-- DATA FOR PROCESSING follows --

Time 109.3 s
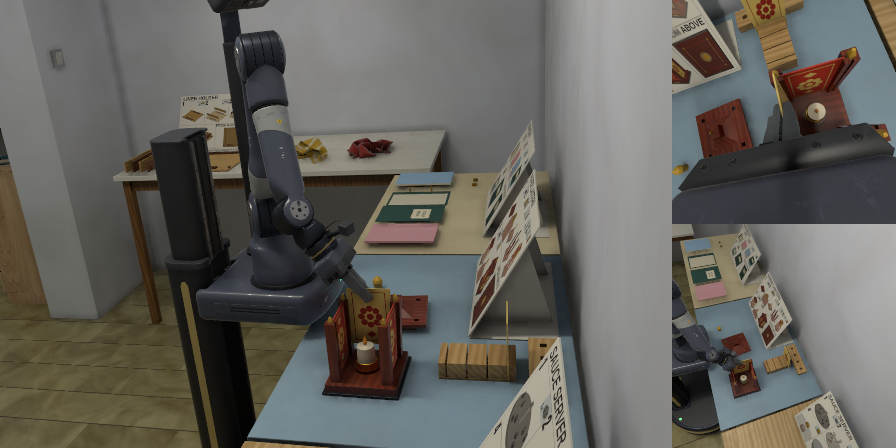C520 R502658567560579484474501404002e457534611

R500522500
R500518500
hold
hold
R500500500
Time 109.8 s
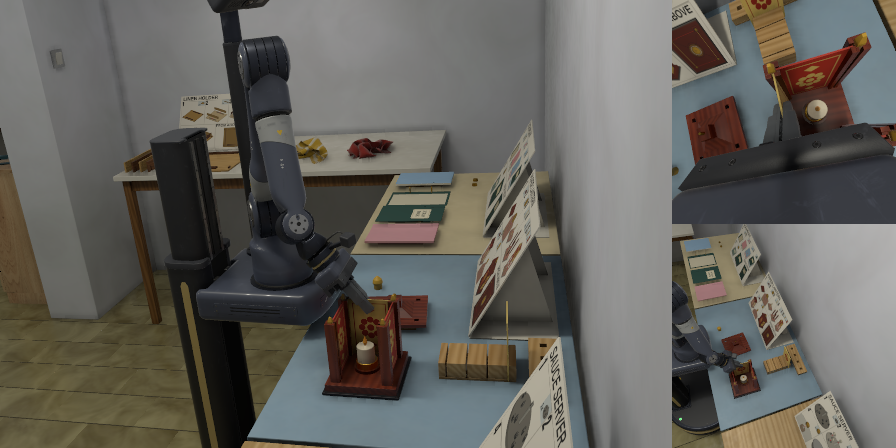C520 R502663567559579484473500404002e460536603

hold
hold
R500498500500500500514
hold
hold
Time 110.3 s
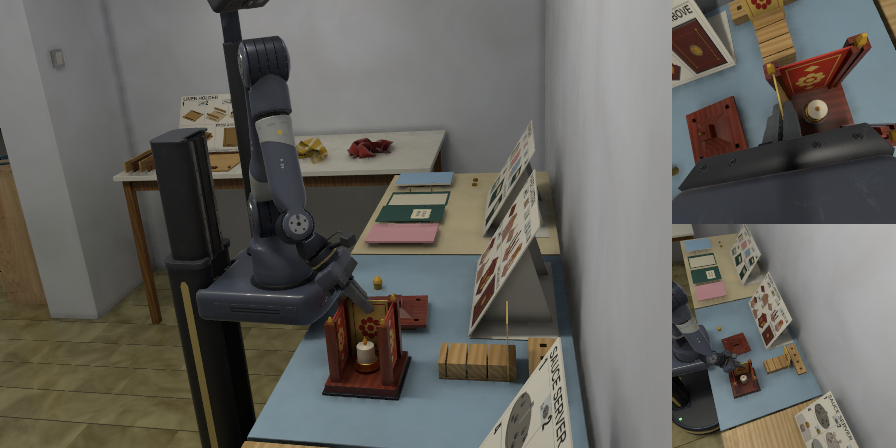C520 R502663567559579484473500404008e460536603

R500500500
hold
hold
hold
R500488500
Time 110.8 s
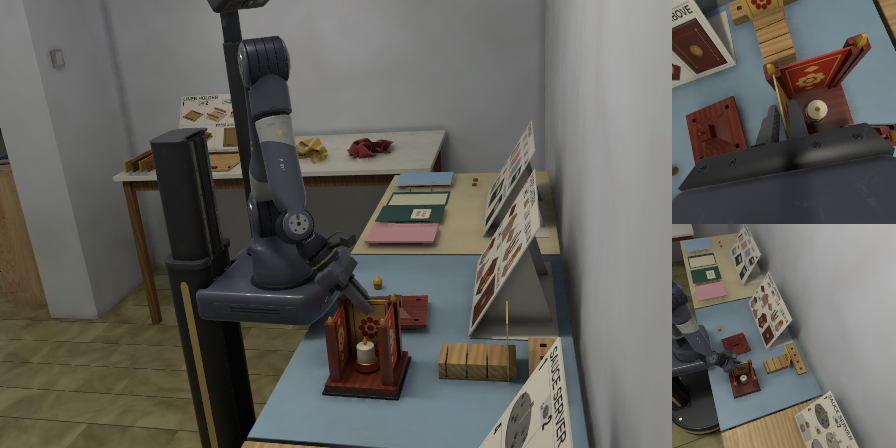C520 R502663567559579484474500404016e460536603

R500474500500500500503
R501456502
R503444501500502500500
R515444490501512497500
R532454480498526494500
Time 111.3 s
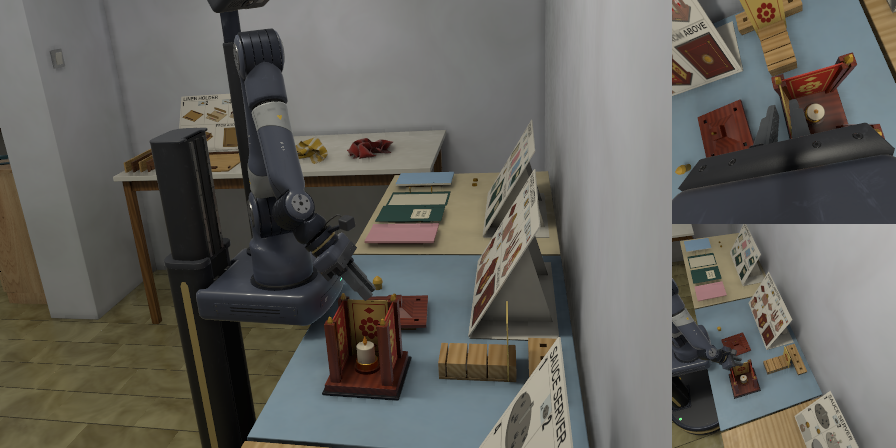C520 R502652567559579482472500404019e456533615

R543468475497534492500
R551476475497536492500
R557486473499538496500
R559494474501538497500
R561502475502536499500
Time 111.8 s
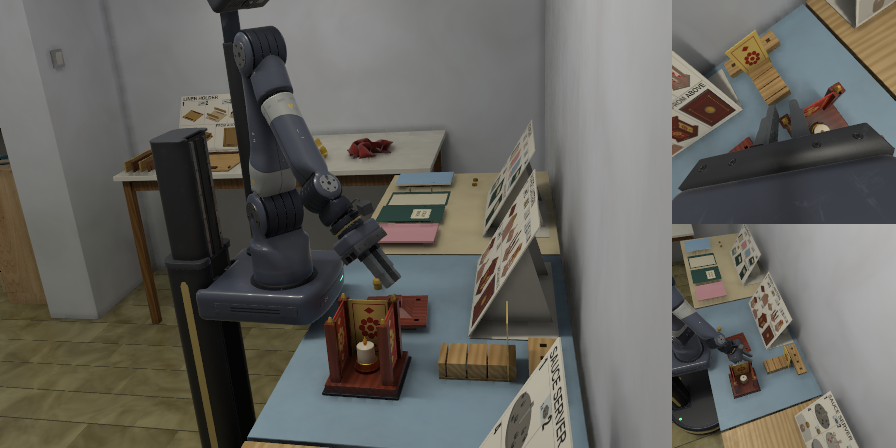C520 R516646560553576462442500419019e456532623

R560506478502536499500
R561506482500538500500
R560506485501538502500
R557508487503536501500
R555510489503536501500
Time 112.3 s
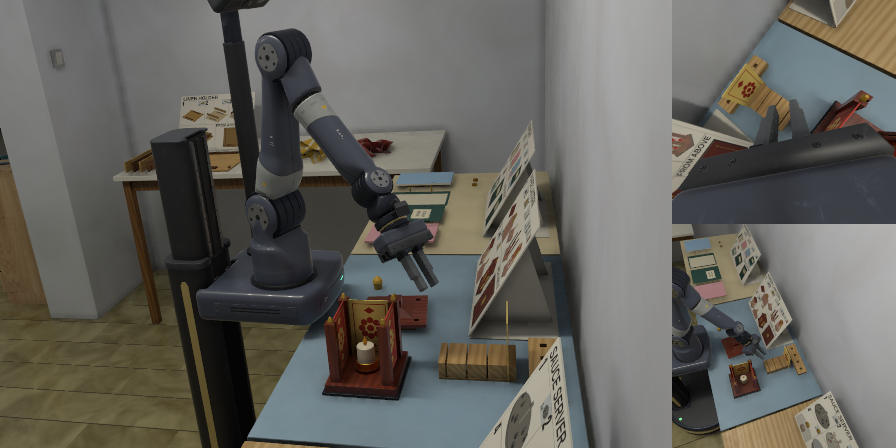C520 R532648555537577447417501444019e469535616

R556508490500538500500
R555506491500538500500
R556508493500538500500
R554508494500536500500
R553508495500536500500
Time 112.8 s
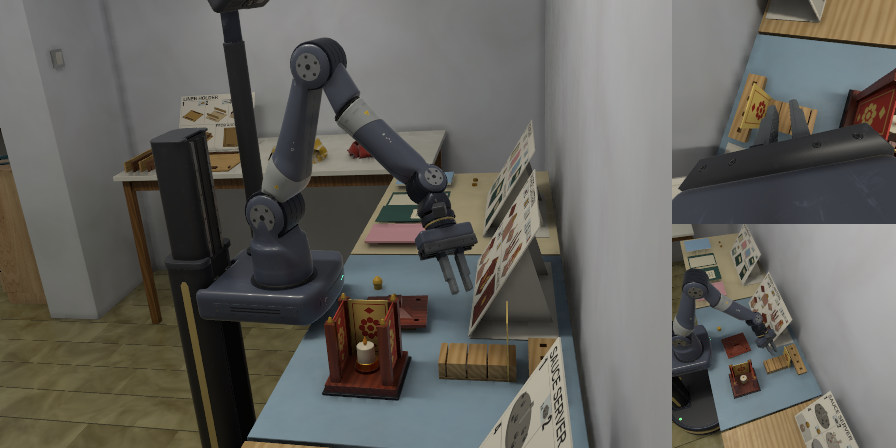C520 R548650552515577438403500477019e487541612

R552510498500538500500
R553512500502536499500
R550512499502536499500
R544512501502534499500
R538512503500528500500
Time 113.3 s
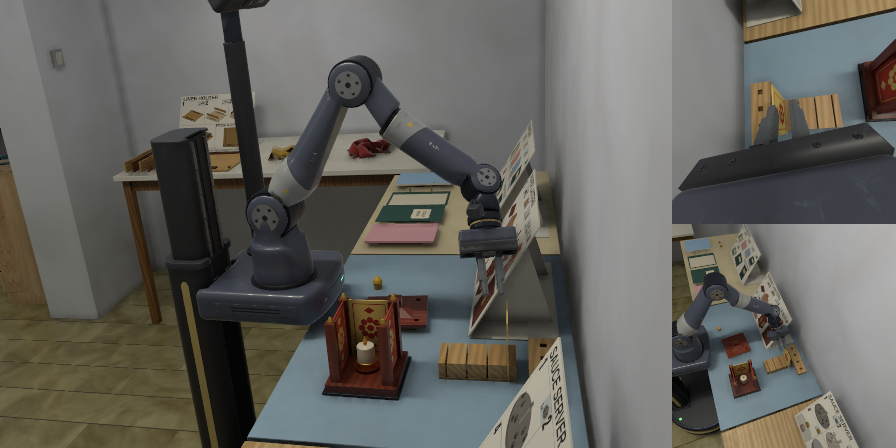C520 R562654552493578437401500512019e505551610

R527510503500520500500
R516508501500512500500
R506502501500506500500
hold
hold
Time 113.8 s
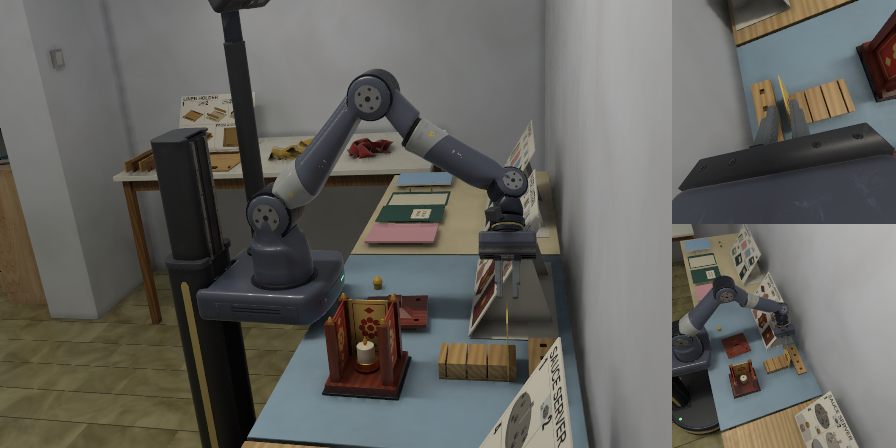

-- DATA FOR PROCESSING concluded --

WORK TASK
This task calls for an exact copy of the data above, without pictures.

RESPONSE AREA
Time 109.3 s
C520 R502658567560579484474501404002e457534611

R500522500
R500518500
hold
hold
R500500500
Time 109.8 s
C520 R502663567559579484473500404002e460536603

hold
hold
R500498500500500500514
hold
hold
Time 110.3 s
C520 R502663567559579484473500404008e460536603

R500500500
hold
hold
hold
R500488500
Time 110.8 s
C520 R502663567559579484474500404016e460536603

R500474500500500500503
R501456502
R503444501500502500500
R515444490501512497500
R532454480498526494500
Time 111.3 s
C520 R502652567559579482472500404019e456533615

R543468475497534492500
R551476475497536492500
R557486473499538496500
R559494474501538497500
R561502475502536499500
Time 111.8 s
C520 R516646560553576462442500419019e456532623

R560506478502536499500
R561506482500538500500
R560506485501538502500
R557508487503536501500
R555510489503536501500
Time 112.3 s
C520 R532648555537577447417501444019e469535616

R556508490500538500500
R555506491500538500500
R556508493500538500500
R554508494500536500500
R553508495500536500500
Time 112.8 s
C520 R548650552515577438403500477019e487541612

R552510498500538500500
R553512500502536499500
R550512499502536499500
R544512501502534499500
R538512503500528500500
Time 113.3 s
C520 R562654552493578437401500512019e505551610

R527510503500520500500
R516508501500512500500
R506502501500506500500
hold
hold
Time 113.8 s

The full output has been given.